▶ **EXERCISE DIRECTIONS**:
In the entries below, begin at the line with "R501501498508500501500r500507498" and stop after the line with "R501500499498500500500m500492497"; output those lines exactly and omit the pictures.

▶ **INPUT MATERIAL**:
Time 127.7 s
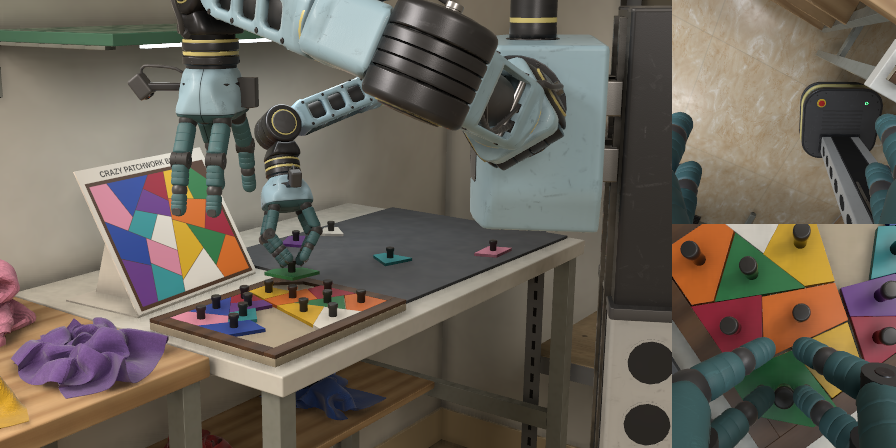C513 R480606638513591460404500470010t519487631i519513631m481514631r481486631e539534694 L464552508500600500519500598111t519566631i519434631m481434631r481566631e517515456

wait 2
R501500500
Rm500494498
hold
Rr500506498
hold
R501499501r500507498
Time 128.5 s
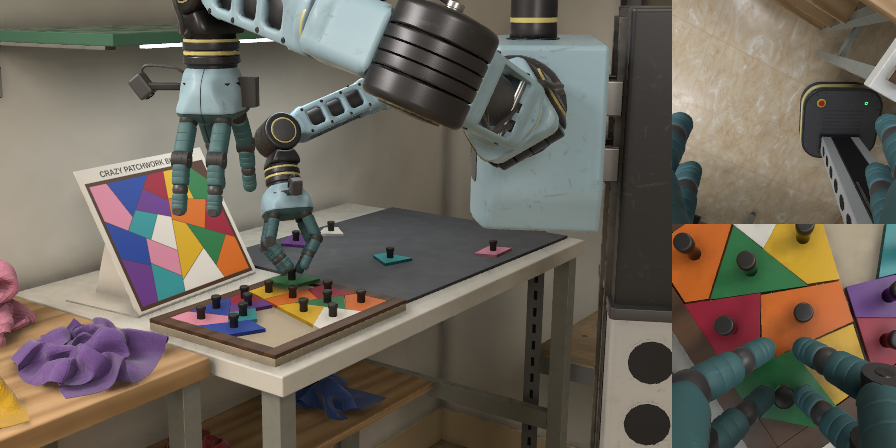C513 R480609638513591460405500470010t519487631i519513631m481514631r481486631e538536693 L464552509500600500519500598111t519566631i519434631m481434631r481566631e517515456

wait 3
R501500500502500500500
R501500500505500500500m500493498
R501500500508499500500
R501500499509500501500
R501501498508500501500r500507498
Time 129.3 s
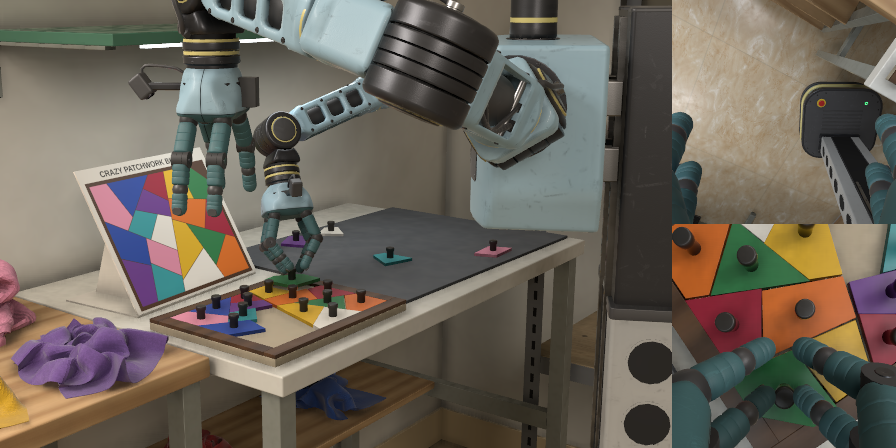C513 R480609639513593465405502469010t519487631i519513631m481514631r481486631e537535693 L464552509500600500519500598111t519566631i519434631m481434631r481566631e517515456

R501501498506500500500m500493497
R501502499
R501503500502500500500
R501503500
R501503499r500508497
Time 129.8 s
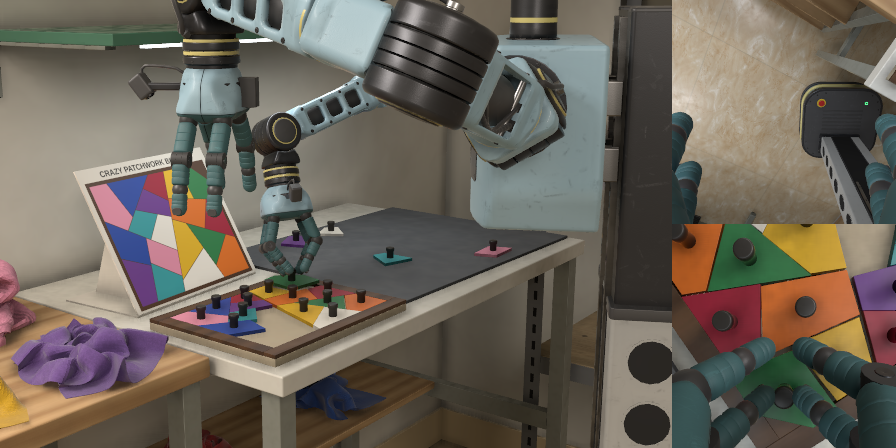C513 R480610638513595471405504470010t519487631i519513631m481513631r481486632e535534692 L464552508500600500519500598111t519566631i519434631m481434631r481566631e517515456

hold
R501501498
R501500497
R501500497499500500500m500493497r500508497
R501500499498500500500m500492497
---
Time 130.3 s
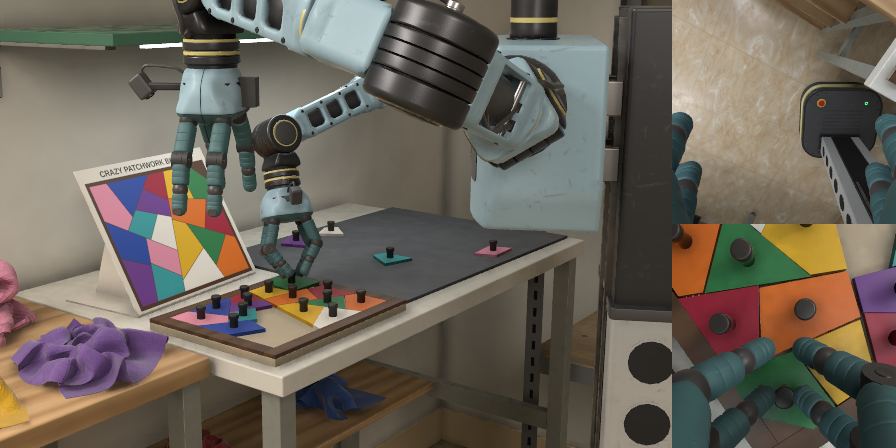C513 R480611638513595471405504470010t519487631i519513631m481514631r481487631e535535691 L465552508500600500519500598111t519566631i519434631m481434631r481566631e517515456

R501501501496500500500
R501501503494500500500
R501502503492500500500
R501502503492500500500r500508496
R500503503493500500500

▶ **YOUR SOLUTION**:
R501501498508500501500r500507498
Time 129.3 s
C513 R480609639513593465405502469010t519487631i519513631m481514631r481486631e537535693 L464552509500600500519500598111t519566631i519434631m481434631r481566631e517515456

R501501498506500500500m500493497
R501502499
R501503500502500500500
R501503500
R501503499r500508497
Time 129.8 s
C513 R480610638513595471405504470010t519487631i519513631m481513631r481486632e535534692 L464552508500600500519500598111t519566631i519434631m481434631r481566631e517515456

hold
R501501498
R501500497
R501500497499500500500m500493497r500508497
R501500499498500500500m500492497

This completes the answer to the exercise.